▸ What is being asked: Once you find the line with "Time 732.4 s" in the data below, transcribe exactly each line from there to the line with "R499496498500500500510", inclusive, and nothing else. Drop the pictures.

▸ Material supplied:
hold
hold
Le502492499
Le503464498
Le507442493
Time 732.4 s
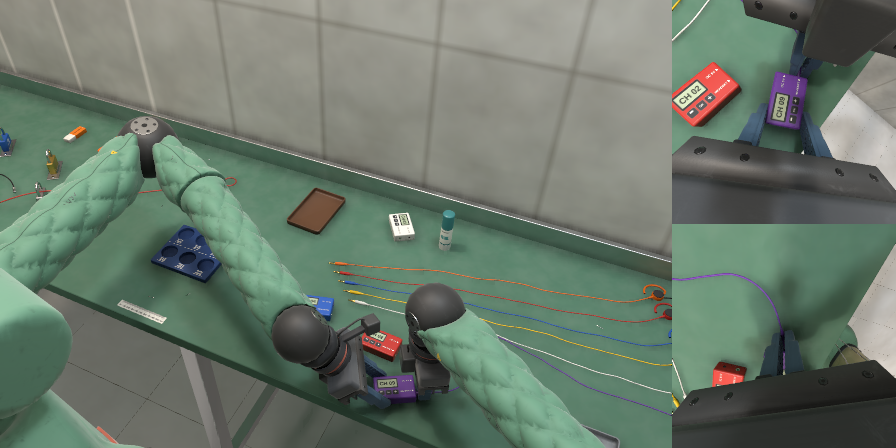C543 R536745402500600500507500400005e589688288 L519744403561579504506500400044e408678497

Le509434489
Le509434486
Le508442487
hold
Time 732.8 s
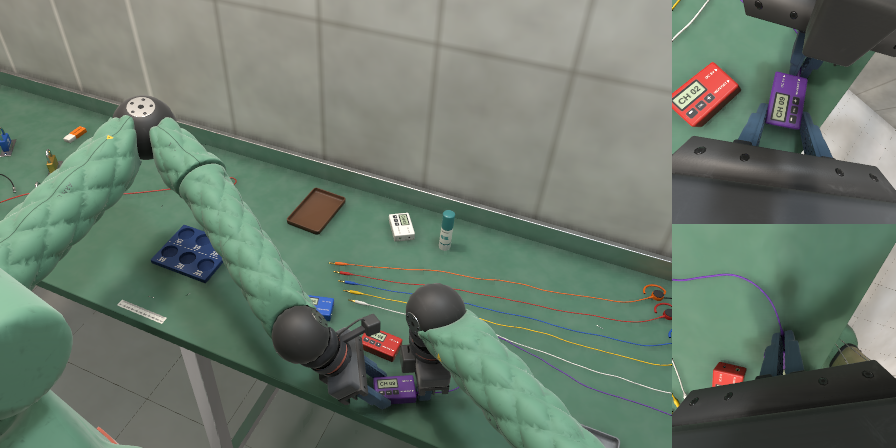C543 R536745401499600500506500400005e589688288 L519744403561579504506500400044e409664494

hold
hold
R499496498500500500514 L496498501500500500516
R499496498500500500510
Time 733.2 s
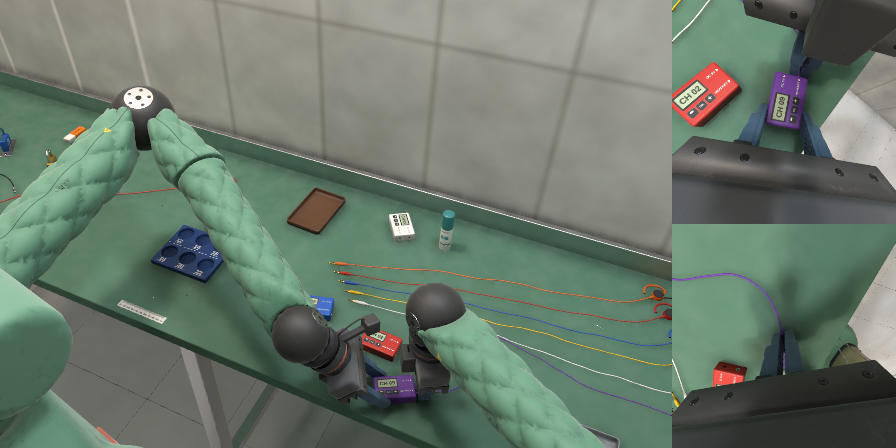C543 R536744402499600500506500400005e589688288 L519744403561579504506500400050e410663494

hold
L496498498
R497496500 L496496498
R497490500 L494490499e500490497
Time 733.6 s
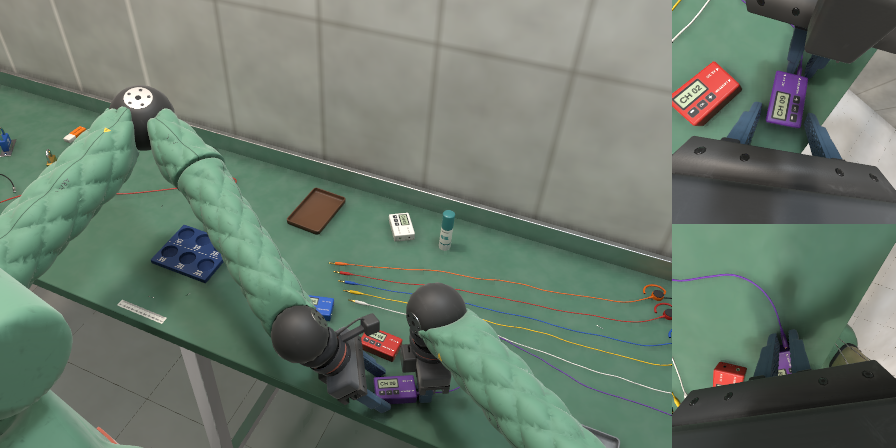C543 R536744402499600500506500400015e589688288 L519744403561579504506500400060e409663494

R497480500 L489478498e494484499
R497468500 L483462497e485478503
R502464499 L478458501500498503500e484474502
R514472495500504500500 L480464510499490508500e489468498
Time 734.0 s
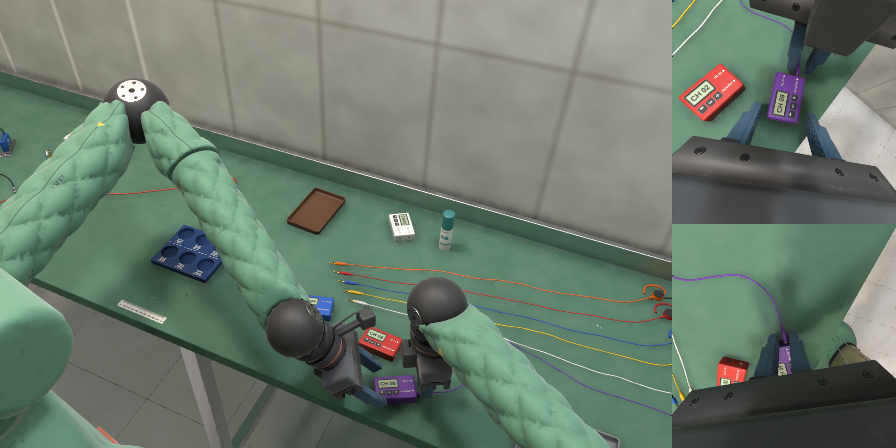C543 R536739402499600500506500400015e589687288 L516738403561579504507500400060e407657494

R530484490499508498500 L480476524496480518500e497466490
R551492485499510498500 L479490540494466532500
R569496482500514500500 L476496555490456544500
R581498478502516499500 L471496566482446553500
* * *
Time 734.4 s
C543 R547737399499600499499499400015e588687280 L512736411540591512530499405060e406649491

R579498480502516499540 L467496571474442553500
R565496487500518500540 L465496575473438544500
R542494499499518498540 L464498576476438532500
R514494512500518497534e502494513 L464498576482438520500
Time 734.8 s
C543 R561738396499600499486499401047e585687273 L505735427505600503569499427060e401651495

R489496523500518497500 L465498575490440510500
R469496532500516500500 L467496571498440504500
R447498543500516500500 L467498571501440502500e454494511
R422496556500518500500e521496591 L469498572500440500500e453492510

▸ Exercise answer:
Time 732.4 s
C543 R536745402500600500507500400005e589688288 L519744403561579504506500400044e408678497

Le509434489
Le509434486
Le508442487
hold
Time 732.8 s
C543 R536745401499600500506500400005e589688288 L519744403561579504506500400044e409664494

hold
hold
R499496498500500500514 L496498501500500500516
R499496498500500500510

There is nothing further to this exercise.